“Mind‑Controlled Robotics”: Russian Scientists Prepare a Breakthrough for Low‑Earth Orbit

One of the Most Ambitious Projects to Date

In 2025, the Artificial Intelligence Research Center at Moscow State University (MSU) announced one of the most ambitious initiatives in modern Russian science: a system enabling astronauts aboard the International Space Station (ISS) to control robotic manipulators using brain–computer interfaces (BCIs).

Supported by a grant of approximately about $7.4m under the national program “Data Economy and Government Digital Transformation,” the project aims not only to ease astronauts’ daily workload, but also to position Russia at the forefront of the global race in space‑technology innovation.

The concept is straightforward: astronauts would guide robotic systems using thought‑driven commands processed by artificial intelligence.

How the Technology Works

At the core of the system are noninvasive neuro‑headsets—or, potentially, implantable fiber‑optic devices—capable of detecting electrical activity in the cerebral cortex. AI algorithms translate these neural signals into operational commands for robotic systems.
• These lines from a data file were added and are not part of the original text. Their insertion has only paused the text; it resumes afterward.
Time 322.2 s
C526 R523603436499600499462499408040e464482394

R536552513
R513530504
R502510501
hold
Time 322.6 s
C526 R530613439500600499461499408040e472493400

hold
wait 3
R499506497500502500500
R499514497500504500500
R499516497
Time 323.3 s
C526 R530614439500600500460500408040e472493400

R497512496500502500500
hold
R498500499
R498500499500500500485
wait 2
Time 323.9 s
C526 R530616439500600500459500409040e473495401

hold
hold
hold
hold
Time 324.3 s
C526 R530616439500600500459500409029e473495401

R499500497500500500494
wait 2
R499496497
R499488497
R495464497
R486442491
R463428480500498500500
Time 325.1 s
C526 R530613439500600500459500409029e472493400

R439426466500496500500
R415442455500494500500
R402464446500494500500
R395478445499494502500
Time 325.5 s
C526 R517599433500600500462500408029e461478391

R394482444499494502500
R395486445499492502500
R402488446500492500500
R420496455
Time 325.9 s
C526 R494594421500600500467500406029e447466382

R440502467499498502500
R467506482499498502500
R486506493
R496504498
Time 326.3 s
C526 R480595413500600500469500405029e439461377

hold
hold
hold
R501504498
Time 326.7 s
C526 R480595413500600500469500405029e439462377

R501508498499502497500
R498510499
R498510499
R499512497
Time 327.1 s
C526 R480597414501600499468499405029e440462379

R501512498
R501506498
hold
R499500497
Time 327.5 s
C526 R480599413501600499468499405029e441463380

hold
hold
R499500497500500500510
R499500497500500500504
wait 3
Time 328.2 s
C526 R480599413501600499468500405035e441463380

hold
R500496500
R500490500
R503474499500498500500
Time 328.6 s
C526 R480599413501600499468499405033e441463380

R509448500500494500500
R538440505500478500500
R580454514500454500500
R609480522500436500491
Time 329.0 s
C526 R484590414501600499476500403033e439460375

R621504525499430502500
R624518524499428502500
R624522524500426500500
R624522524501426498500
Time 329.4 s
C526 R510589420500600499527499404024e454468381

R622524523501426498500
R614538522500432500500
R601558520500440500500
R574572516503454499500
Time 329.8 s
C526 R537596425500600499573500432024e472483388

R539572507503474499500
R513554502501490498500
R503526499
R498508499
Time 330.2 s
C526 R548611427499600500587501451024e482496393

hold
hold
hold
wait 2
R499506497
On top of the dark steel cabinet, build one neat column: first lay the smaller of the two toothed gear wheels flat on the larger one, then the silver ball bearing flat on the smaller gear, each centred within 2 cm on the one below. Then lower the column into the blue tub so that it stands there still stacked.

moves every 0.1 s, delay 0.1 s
“In the future, artificial intelligence technologies will help astronauts control certain processes on the ISS not only by voice, but also by thought. The signal may be transmitted either through a neuro‑headset that reads electrical activity in the cerebral cortex or via an implanted chip or fiber‑optic element. Once received, the system can issue commands to a robotic manipulator, for example.”

Grigory Bokov

Director of the Artificial Intelligence Research Center at Moscow State University

The approach is designed to automate routine or physically demanding ISS tasks, from equipment servicing to scientific data collection, reducing strain on astronauts and boosting the efficiency of orbital missions.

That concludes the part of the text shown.